Kubernetes executor: ERROR: Job failed (system failure): prepare environment: setting up build pod: etcdserver: request timed out.
Summary
On occasion, we see this intermittent failure related to the executor making requests to the Kubernetes API. I would expect any intermittent failure like a timeout should leverage a backoff/retry, rather than fail the job immediately.
We can see there are non-zero errors at the kube-apiserver, but would expect that gitlab-runner could recover from this with a short backoff and retry.
Steps to reproduce
Steps are difficult to reproduce, as the issue is intermittent. Our pipelines are fairly large, 650 jobs in a single pipeline. The error is not specific to any job/runner.
Actual behavior
Job fails
Expected behavior
Job waits for poll_timeout
seconds before failing the job.
Relevant logs and/or screenshots
runner log
{
"duration_s": 13.085811169,
"job": 18290279,
"level": "error",
"msg": "Job failed (system failure): prepare environment: setting up build pod: etcdserver: request timed out. Check https://docs.gitlab.com/runner/shells/index.html#shell-profile-loading for more information",
"project": 3928,
"runner": "rHxGzYhb",
"time": "2023-03-07T19:49:35Z"
}
job log
Running with gitlab-runner 15.1.0~beta.1.gb55b1e56 (b55b1e56)
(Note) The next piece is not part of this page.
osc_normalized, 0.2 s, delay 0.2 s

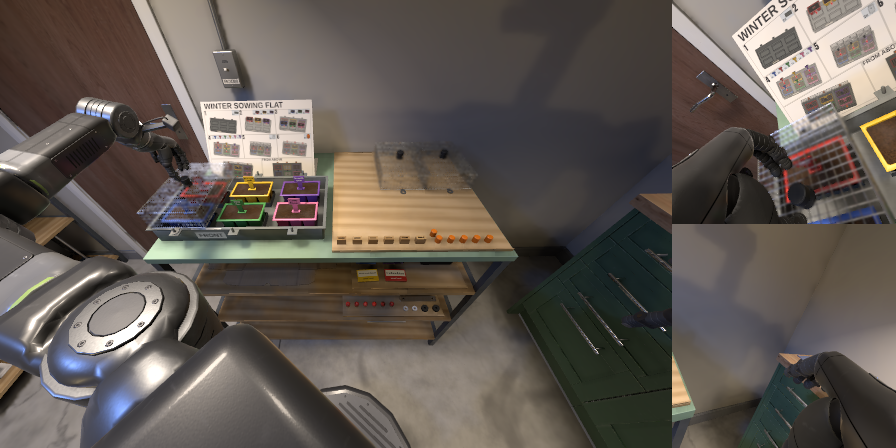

on vt-firmware-ram-gitlab-runner-64c56ccf95-kr2rq rHxGzYhb
Resolving secrets
00:00
Preparing the "kubernetes" executor
00:00
"CPURequest" overwritten with "2"
"MemoryRequest" overwritten with "4Gi"
"CPULimit" overwritten with "2"
"MemoryLimit" overwritten with "4Gi"
"HelperCPURequest" overwritten with "500m"
"HelperMemoryRequest" overwritten with "10Gi"
"HelperCPULimit" overwritten with "2"
"HelperMemoryLimit" overwritten with "10Gi"
Using Kubernetes namespace: vt-firmware-ram
Using Kubernetes executor with image xxx ...
Using attach strategy to execute scripts...
Preparing environment
00:07
ERROR: Job failed (system failure): prepare environment: setting up build pod: etcdserver: request timed out. Check https://docs.gitlab.com/runner/shells/index.html#shell-profile-loading for more information
Environment description
Running self-managed GitLab.
config.toml contents
config: |
[[runners]]
environment = ["FF_GITLAB_REGISTRY_HELPER_IMAGE=1"]
[runners.kubernetes]
image = "ubuntu:20.04"
poll_timeout = 900
poll_interval = 20
pull_policy = ["always", "always", "always", "if-not-present"]
resource_availability_check_max_attempts = 0 # Disable the check altogether, fallback to default polling on pod readiness
[runners.kubernetes.pod_annotations]
"karpenter.sh/do-not-evict" = "true"
"cluster-autoscaler.kubernetes.io/safe-to-evict" = "false"
[runners.kubernetes.node_selector]
"vt.goriv.co/runners" = "true"
"kubernetes.io/arch" = "{{ .Values.runner_architecture | default "amd64" }}"
"kubernetes.io/os" = "{{ .Values.runner_os | default "linux" }}"
Used GitLab Runner version
15.1